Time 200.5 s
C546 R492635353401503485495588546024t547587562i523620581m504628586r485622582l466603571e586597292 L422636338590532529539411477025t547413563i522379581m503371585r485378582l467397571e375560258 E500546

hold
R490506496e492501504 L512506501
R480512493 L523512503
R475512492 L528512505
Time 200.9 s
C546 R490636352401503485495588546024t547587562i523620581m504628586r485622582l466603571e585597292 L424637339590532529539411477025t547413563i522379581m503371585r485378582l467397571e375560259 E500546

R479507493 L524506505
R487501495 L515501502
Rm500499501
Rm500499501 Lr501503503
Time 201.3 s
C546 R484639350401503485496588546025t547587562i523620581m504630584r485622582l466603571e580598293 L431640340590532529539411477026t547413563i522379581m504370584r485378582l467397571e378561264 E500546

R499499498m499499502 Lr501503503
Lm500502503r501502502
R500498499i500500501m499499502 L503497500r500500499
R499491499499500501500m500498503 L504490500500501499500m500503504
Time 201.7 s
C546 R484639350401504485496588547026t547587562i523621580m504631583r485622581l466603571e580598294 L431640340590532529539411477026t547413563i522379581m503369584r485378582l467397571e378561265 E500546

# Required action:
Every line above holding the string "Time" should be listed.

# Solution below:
Time 200.5 s
Time 200.9 s
Time 201.3 s
Time 201.7 s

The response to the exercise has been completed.